I’m from Gastonia, North Carolina, which is west of Charlotte. It’s very Southern. Church on Sundays, Friday night football games, barbeques and confederate flags. 

My family went from lower to middle class over my childhood which is really interesting. I grew up with my mom, little sister and stepfather, who I call my father. My biological father was never in my life as he was in prison for most of my life, but he was always this person who I knew was in the shadows of my life . . . 

Life was good overall, I had a pretty fine childhood. I think one of the biggest challenges was to negotiate my identities . . . my queer identity, being Black . . . But I didn’t confront being gay until I left Gastonia. Navigating that was probably the hardest part of my time there. 

It sounds like it was a process.

Yes! I came out to myself when I got to college and then I came out to other people when I got to Michigan actually. The University of Michigan School of Social Work (UofM SSW) was the first time that I felt people didn’t care that I was gay. That was cool. 

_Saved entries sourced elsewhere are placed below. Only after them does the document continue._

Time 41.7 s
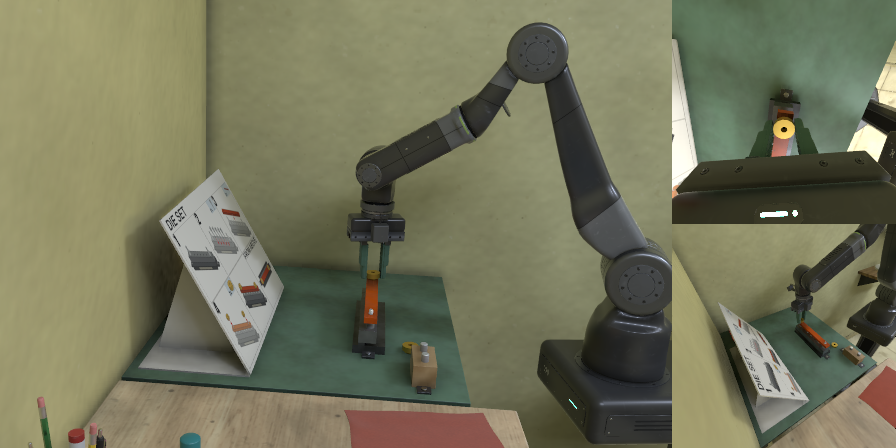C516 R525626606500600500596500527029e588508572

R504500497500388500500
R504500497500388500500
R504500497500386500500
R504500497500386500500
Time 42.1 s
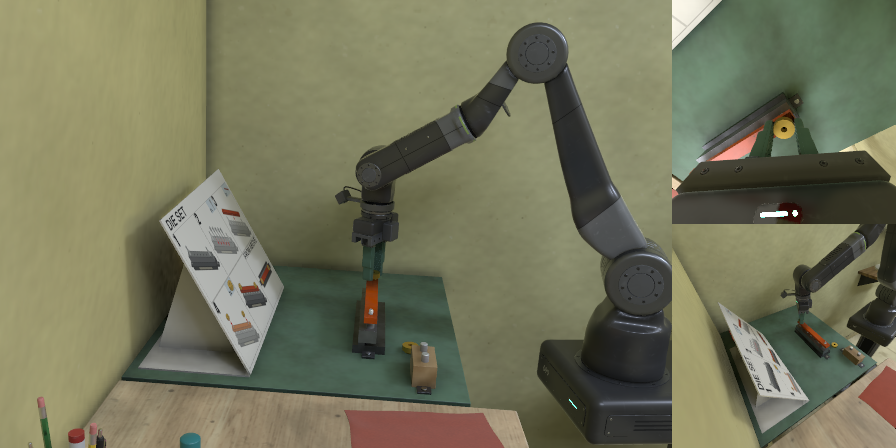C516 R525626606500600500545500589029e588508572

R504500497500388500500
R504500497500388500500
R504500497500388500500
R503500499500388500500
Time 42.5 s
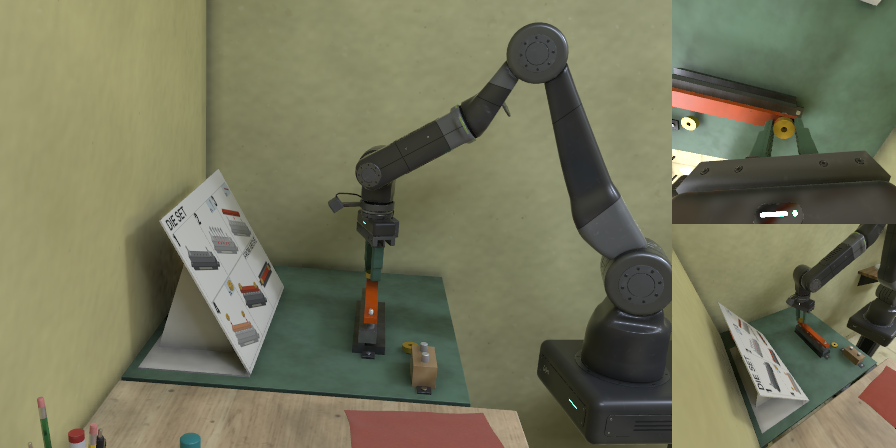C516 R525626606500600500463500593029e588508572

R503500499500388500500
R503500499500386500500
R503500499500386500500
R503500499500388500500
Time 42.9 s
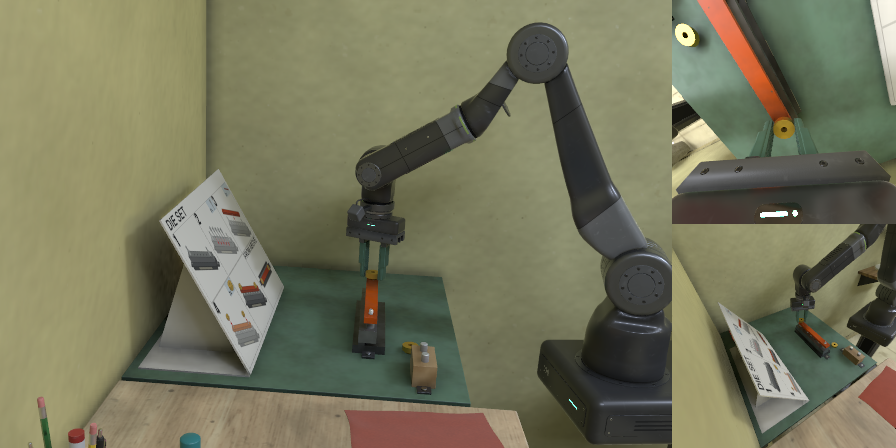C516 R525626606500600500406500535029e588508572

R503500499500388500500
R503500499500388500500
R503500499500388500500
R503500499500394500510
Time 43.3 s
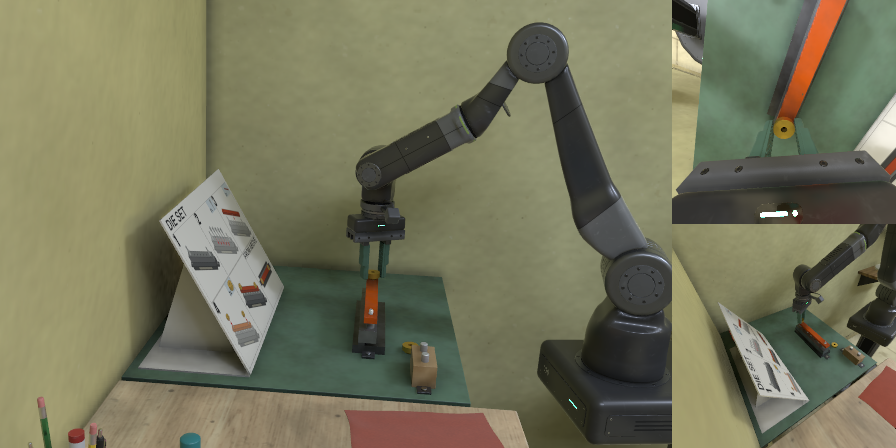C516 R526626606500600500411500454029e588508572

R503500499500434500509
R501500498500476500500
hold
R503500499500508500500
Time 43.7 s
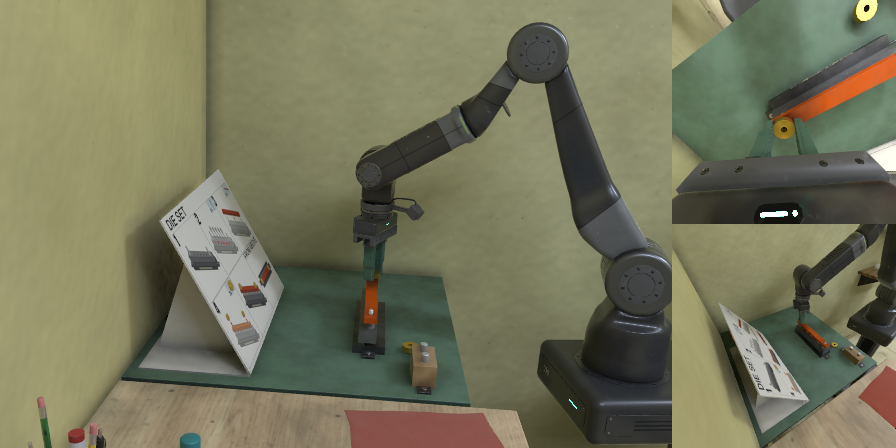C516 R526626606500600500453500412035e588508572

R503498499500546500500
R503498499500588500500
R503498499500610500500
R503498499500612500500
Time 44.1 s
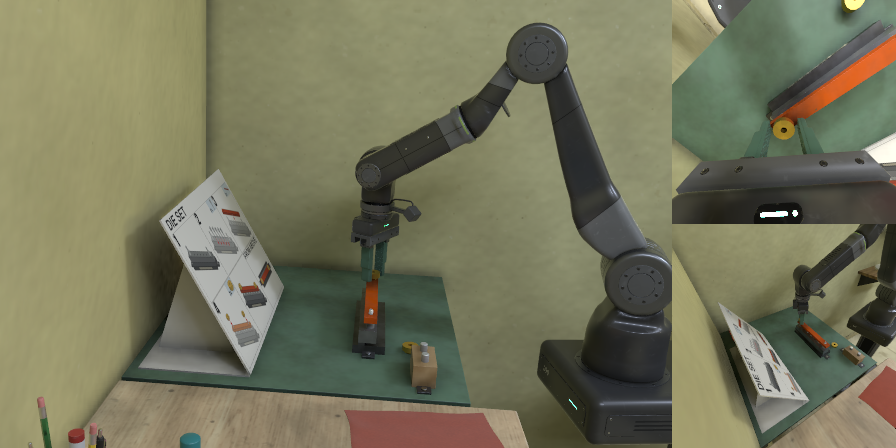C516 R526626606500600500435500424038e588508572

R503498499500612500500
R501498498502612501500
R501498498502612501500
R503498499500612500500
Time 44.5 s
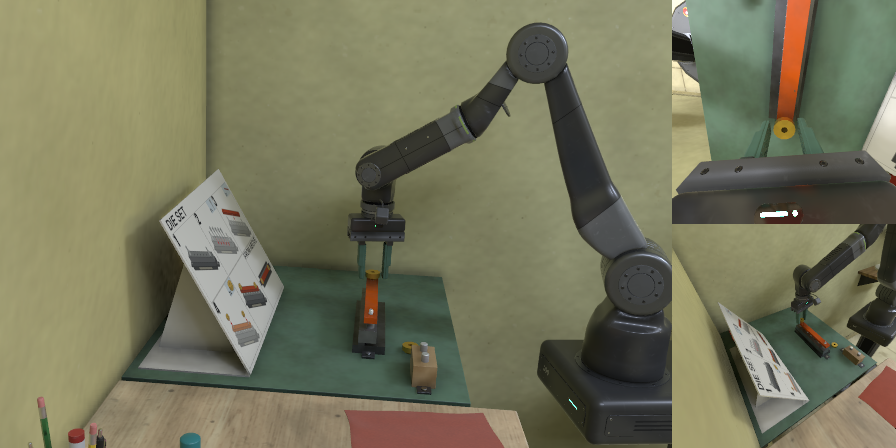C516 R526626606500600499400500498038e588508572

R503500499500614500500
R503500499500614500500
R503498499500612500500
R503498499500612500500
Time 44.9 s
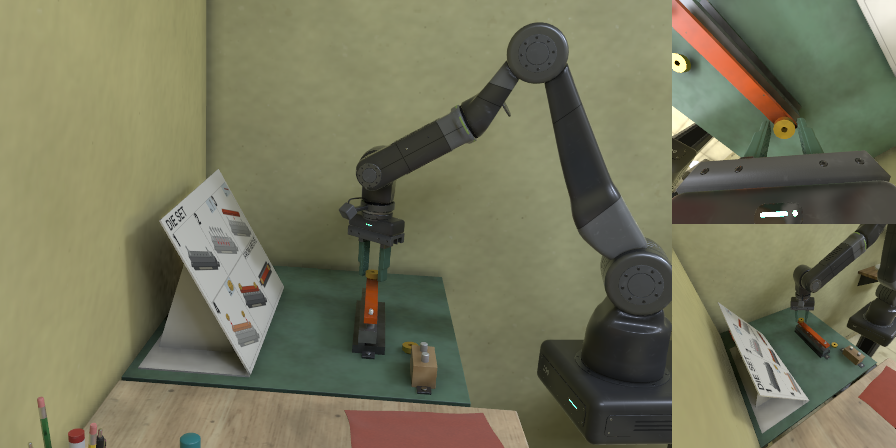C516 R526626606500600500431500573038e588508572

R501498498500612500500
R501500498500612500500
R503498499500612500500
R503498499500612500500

Where did you go to college?

During my freshman year, I went to Oglethorpe University in Atlanta. That was an amazing experience where I learned to write. It is an unknown liberal arts college, but very rigorous. We had to take a course called Narratives of the Self where we read all the Great Books and they killed you with your writing. They made sure you were a supreme writer. I learned a lot there and then I transferred to the University of North Carolina at Greensboro my Sophomore year where I majored in anthropology and political science. [College] was easy there because I had already learned how to write so well.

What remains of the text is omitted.